Теперь пришел мой черед покачать головой.
– Благородство человека рождается вовсе не из страха, а из разума. Если я должен относиться к Богу со страхом, значит, Бог сам лишен благородства. И если ваш дядя этого не понимает, то только потому, что не хочет понимать, ведь в остальном он – сам гений понимания. Но давайте не будем произносить высоких слов, мисс Бартон. Я вижу, что нанес вам глубокую рану, и не стану больше ничего говорить, чтобы не причинить вам новую боль.
Я сдержанно поклонился, добавив лишь, что буду любить ее вечно, на что она ничего не ответила. Путь домой показался мне невероятно долгим, хотя нужно было пройти всего несколько миль до Тауэра. Так я и шел, ощущая запах потайных мест мисс Бартон на своих пальцах, как подтверждение того, что еще совсем недавно я обладал ею, но теперь отвергнут; я был подобен тем, кому показали врата рая, но запретили в них пройти.
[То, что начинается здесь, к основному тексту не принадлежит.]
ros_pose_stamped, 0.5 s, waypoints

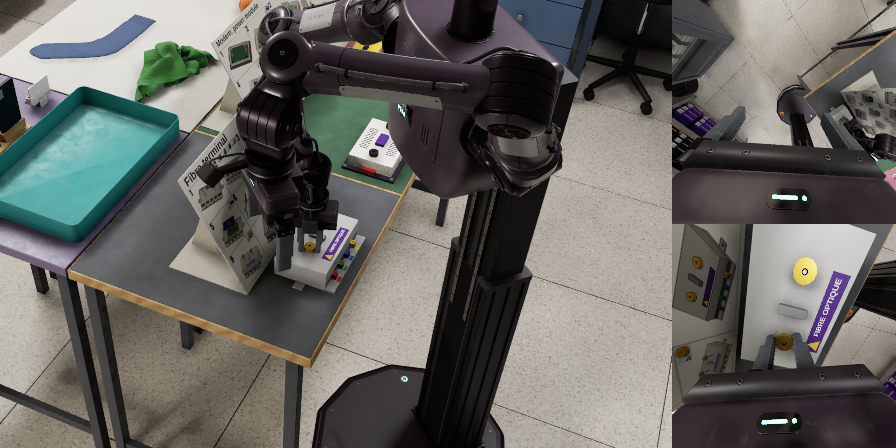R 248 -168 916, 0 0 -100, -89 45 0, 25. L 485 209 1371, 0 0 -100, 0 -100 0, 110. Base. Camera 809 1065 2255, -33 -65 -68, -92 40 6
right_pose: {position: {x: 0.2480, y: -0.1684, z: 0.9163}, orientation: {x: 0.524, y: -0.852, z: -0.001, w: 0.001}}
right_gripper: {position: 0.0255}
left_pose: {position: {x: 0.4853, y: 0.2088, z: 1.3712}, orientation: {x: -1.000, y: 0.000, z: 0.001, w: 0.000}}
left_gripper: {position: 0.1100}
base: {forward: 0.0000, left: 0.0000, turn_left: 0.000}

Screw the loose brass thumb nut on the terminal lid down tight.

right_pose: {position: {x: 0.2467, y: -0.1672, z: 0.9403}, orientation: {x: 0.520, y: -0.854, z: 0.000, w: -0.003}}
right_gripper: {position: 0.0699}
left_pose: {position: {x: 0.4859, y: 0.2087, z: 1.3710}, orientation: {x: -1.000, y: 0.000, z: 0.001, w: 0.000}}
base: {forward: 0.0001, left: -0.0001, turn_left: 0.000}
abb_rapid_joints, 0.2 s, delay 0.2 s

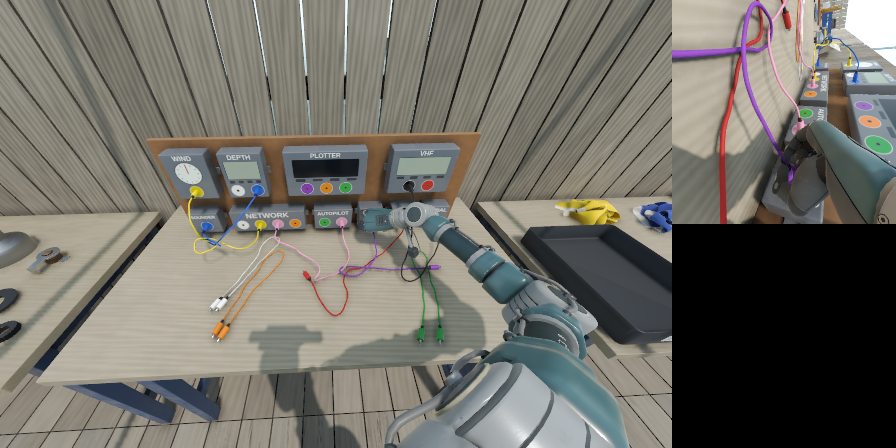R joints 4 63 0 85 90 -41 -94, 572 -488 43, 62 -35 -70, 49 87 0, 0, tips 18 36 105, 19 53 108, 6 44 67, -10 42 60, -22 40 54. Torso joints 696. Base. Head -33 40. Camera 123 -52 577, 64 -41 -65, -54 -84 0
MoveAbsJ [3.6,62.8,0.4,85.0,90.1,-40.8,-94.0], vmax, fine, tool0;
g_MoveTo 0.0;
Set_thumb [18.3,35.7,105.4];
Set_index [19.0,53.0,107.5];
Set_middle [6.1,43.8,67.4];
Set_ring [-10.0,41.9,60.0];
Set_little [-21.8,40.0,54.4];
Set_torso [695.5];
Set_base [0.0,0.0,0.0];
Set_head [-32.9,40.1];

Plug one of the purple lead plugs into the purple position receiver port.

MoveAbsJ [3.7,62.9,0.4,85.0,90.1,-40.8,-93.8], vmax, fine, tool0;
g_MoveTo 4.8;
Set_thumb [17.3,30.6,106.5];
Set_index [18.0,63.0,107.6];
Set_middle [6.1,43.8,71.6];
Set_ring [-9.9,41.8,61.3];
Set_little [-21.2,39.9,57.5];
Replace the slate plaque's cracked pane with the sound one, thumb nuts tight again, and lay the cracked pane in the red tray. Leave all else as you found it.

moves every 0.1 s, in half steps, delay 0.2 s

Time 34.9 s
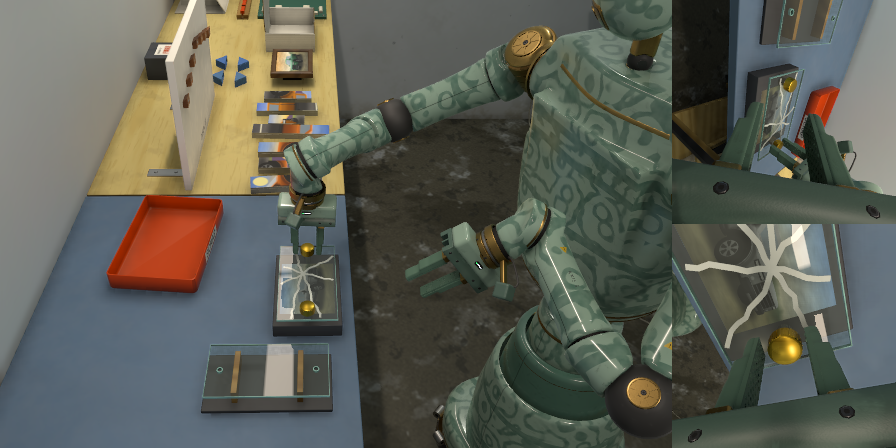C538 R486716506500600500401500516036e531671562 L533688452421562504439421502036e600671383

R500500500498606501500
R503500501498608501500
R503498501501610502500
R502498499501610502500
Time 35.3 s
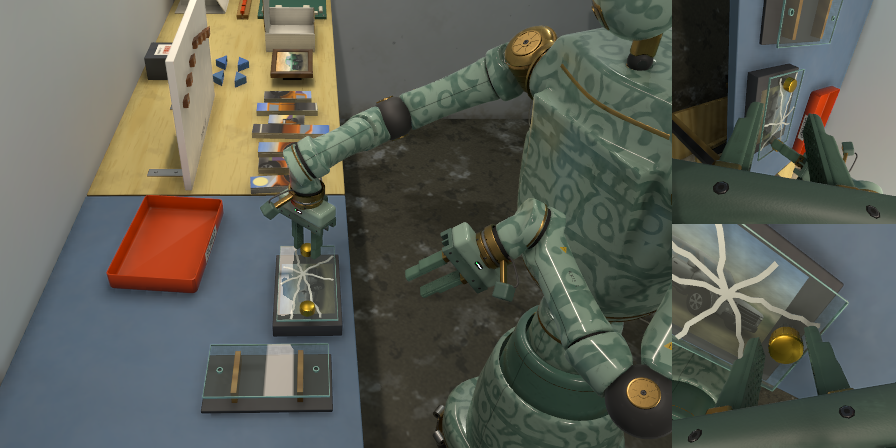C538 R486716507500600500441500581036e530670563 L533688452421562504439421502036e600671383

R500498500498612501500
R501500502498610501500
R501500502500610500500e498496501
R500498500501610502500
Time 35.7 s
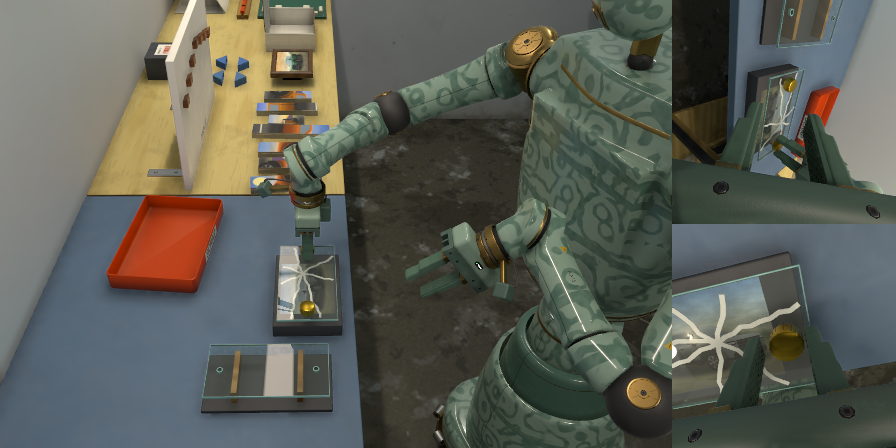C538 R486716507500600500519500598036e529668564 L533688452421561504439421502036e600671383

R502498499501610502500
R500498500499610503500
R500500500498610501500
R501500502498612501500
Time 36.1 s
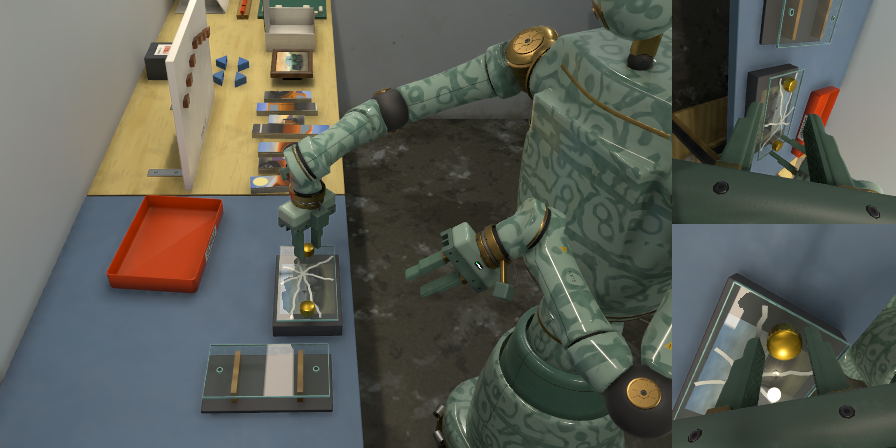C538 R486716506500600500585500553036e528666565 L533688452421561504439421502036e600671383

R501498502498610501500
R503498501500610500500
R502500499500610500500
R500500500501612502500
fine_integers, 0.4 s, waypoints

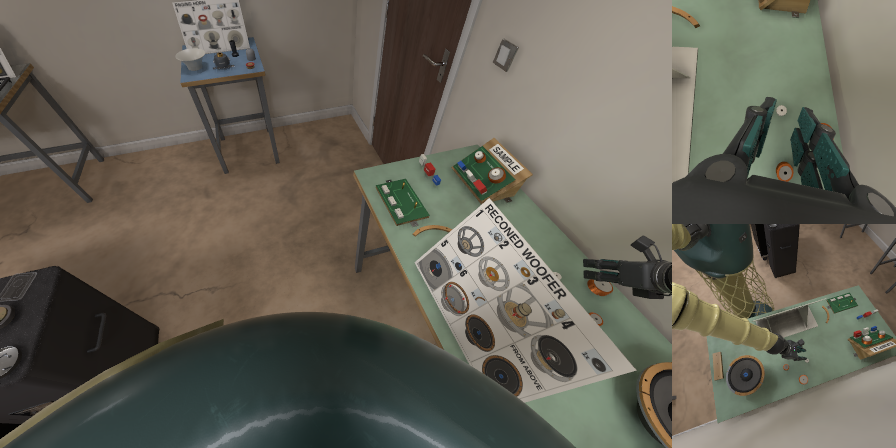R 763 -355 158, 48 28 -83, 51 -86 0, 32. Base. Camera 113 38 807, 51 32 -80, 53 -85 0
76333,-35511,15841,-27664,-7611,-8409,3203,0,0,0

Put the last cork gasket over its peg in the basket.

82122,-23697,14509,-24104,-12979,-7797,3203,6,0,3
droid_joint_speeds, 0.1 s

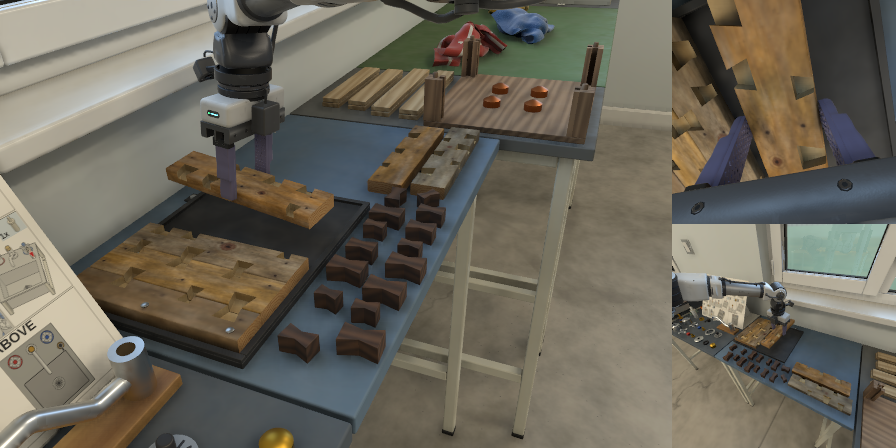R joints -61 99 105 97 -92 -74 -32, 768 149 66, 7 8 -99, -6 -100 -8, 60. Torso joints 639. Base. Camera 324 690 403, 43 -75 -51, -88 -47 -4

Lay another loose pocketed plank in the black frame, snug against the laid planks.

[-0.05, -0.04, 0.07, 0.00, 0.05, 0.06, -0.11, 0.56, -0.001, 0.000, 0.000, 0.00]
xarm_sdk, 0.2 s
В результате жизнь привлекала меня не больше, чем Иуду, если такой человек действительно существовал. Возможно, я бы повесился, как майор Морней (хотя он этого и не делал), но меня остановил страх исчезнуть навеки.
Нет ничего удивительного в том, что ранние христиане умирали с гимнами на устах, ведь им было гарантировано место в раю. Но что ждет атеистов, кроме забвения? А без мисс Бартон для меня не было рая даже на земле.
Когда я добрался до Тауэра, было уже два часа ночи, и я чувствовал себя хуже, чем если бы утром меня ждала встреча с топором палача. В Львиной башне жалобно мяукала одна из огромных кошек, и это вполне соответствовало моему безнадежному настроению. Я вдруг представил, как без конца хожу взад-вперед в клетке собственного неверия. Войдя в ворота, я лишь молча кивнул стоявшему на часах мистеру Грейну, и мне стало невероятно жаль себя – наверное, подобные чувства испытывали многие из узников Тауэра. Дома я тут же улегся в постель, но не мог заснуть всю ночь.